Are the music and the choreography for “The Flower Festival” Pas de deux by Paulli and Bournonville?
Abstract
Are the music and the choreography for The Flower Festival Pas de deux by Paulli and Bournonville?
Since the creation in 1858 of August Bournonville's and Holger Simon Paulli's Flower Festival Pas de deux this dance has achieved its rightful place in the international repertory of classical ballet. It represents one of Bournonville's most happy blends of the Italian-Franco-Danish ballet cultures of his century, and perhaps, even more so, than has hitherto been thought.
In connection with a current research project on the original sources and the performing history of Bournonville's ballets in his own lifetime, some unknown sources have been discovered that have shed new light on the genesis of this dance duet. They raise the question whether the Flower Festival Pas de deux can, in faet, still be considered an original work by Bournonville and Paulli, or instead perhaps should be regarded as a "re-created" dance, based on an earlier work by artists from a completely different artistic milieu than the Biedermeier artistic world normaIly connected with Bournonville.
Through the examination of the existing musical sources for Bournonville's 1856 Vienna staging at the Kärnthnerthor Theatre of his 1842 ballet Napoli, some unknown facts about this production have come to light.
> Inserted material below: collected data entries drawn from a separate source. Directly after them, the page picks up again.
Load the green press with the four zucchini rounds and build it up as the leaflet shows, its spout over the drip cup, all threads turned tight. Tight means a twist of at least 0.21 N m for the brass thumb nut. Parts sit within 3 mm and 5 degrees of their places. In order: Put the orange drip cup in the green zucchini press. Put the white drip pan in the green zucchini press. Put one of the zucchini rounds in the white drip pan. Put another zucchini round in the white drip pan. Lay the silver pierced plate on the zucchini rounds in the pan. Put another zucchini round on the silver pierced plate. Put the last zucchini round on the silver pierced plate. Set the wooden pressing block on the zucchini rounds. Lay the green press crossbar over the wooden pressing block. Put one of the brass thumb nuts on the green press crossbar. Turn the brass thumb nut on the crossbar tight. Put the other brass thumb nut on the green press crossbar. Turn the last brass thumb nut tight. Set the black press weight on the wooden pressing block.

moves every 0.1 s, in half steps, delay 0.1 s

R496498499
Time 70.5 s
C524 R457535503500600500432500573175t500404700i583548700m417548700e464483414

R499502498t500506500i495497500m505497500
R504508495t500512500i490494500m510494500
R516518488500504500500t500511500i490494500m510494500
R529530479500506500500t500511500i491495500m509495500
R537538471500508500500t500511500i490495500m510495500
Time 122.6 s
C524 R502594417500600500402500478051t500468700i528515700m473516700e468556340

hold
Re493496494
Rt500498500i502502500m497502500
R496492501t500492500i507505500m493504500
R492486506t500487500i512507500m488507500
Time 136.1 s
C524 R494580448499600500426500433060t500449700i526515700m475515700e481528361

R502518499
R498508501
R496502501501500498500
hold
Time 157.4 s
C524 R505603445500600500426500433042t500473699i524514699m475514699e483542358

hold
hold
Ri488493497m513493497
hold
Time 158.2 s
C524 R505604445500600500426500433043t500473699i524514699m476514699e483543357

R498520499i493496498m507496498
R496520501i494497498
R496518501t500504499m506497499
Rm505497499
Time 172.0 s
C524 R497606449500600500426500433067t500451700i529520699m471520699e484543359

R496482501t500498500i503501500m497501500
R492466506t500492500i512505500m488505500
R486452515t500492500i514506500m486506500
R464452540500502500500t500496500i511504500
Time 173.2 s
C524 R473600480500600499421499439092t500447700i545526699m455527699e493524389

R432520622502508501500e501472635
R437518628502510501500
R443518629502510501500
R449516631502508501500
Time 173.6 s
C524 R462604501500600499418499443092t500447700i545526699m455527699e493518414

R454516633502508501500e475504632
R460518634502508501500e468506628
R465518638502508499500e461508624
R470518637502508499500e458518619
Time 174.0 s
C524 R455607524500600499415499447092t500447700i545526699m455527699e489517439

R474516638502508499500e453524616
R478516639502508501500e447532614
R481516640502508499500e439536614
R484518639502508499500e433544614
They prove that the music for what in 1858 became The Flower Festival Pas de deux was originally composed in Vienna by the Austrian composer, Mathias Strebinger, and first performed in Act III of Napoli to choreography by the Italian dancer, Lorenzo Vienna.
These practices of musical borrowing and the rearranging of ballet scores by foreign composers and choreographers were very common in the preceding century and many striking examples of these practices can be found in the Bournonville repertoire.
The article discusses these aspects by focusing, in particular, on the genesis of The Flower Festival Pas de deux. This dance documents how Bournonville made an immediate mental note whenever he heard ballet music outside Denmark and then used it later, with the help of Paulli or other Danish composers, in his own ballets in Copenhagen.
Moreover, the article reveals that a great part of what we hitherto have considered to be an expression of a specificaIly Danish ballet culture in the Bournonville repertoire is, in reality, either a descendent from or a direct product of contemporary ballet music written by prominent south and central-european choreographers and composers. Thus, much of Danish ballet music from the middle of the 19th century is actually more of a development of foreign composer's contributions to this field than it is an expression of a special school of Danish ballet music.